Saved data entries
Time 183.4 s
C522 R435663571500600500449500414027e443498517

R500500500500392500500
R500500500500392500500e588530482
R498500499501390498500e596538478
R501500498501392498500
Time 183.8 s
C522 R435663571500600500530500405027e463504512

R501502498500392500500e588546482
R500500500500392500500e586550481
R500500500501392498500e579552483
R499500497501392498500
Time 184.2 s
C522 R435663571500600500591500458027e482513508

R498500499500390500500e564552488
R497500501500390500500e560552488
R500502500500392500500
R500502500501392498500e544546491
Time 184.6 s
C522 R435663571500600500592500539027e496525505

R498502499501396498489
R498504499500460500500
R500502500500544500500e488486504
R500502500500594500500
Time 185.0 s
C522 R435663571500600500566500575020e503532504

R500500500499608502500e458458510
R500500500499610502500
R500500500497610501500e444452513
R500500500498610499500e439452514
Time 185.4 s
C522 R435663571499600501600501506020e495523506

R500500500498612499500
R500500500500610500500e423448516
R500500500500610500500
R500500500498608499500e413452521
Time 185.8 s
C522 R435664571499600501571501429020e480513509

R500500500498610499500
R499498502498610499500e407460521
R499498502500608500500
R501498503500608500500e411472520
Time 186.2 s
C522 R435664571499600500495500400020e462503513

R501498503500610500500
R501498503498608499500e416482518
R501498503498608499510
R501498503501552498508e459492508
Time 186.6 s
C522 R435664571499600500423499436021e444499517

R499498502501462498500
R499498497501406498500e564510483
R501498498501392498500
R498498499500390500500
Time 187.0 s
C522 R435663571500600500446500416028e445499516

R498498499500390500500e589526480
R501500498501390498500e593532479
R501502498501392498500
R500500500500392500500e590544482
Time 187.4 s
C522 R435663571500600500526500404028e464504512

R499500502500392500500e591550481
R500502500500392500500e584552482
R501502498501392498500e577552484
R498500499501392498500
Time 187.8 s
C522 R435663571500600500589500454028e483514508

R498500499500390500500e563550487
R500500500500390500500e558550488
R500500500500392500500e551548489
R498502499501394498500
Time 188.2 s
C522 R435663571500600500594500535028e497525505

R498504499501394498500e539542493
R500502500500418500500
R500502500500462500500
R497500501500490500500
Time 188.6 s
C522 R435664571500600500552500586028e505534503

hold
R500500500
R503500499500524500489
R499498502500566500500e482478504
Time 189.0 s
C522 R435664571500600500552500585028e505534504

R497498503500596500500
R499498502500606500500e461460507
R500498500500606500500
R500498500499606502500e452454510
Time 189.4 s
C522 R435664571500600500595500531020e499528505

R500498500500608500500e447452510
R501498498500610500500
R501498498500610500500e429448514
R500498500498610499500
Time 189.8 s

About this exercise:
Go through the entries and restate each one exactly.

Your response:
Time 183.4 s
C522 R435663571500600500449500414027e443498517

R500500500500392500500
R500500500500392500500e588530482
R498500499501390498500e596538478
R501500498501392498500
Time 183.8 s
C522 R435663571500600500530500405027e463504512

R501502498500392500500e588546482
R500500500500392500500e586550481
R500500500501392498500e579552483
R499500497501392498500
Time 184.2 s
C522 R435663571500600500591500458027e482513508

R498500499500390500500e564552488
R497500501500390500500e560552488
R500502500500392500500
R500502500501392498500e544546491
Time 184.6 s
C522 R435663571500600500592500539027e496525505

R498502499501396498489
R498504499500460500500
R500502500500544500500e488486504
R500502500500594500500
Time 185.0 s
C522 R435663571500600500566500575020e503532504

R500500500499608502500e458458510
R500500500499610502500
R500500500497610501500e444452513
R500500500498610499500e439452514
Time 185.4 s
C522 R435663571499600501600501506020e495523506

R500500500498612499500
R500500500500610500500e423448516
R500500500500610500500
R500500500498608499500e413452521
Time 185.8 s
C522 R435664571499600501571501429020e480513509

R500500500498610499500
R499498502498610499500e407460521
R499498502500608500500
R501498503500608500500e411472520
Time 186.2 s
C522 R435664571499600500495500400020e462503513

R501498503500610500500
R501498503498608499500e416482518
R501498503498608499510
R501498503501552498508e459492508
Time 186.6 s
C522 R435664571499600500423499436021e444499517

R499498502501462498500
R499498497501406498500e564510483
R501498498501392498500
R498498499500390500500
Time 187.0 s
C522 R435663571500600500446500416028e445499516

R498498499500390500500e589526480
R501500498501390498500e593532479
R501502498501392498500
R500500500500392500500e590544482
Time 187.4 s
C522 R435663571500600500526500404028e464504512

R499500502500392500500e591550481
R500502500500392500500e584552482
R501502498501392498500e577552484
R498500499501392498500
Time 187.8 s
C522 R435663571500600500589500454028e483514508

R498500499500390500500e563550487
R500500500500390500500e558550488
R500500500500392500500e551548489
R498502499501394498500
Time 188.2 s
C522 R435663571500600500594500535028e497525505

R498504499501394498500e539542493
R500502500500418500500
R500502500500462500500
R497500501500490500500
Time 188.6 s
C522 R435664571500600500552500586028e505534503

hold
R500500500
R503500499500524500489
R499498502500566500500e482478504
Time 189.0 s
C522 R435664571500600500552500585028e505534504

R497498503500596500500
R499498502500606500500e461460507
R500498500500606500500
R500498500499606502500e452454510
Time 189.4 s
C522 R435664571500600500595500531020e499528505

R500498500500608500500e447452510
R501498498500610500500
R501498498500610500500e429448514
R500498500498610499500
Time 189.8 s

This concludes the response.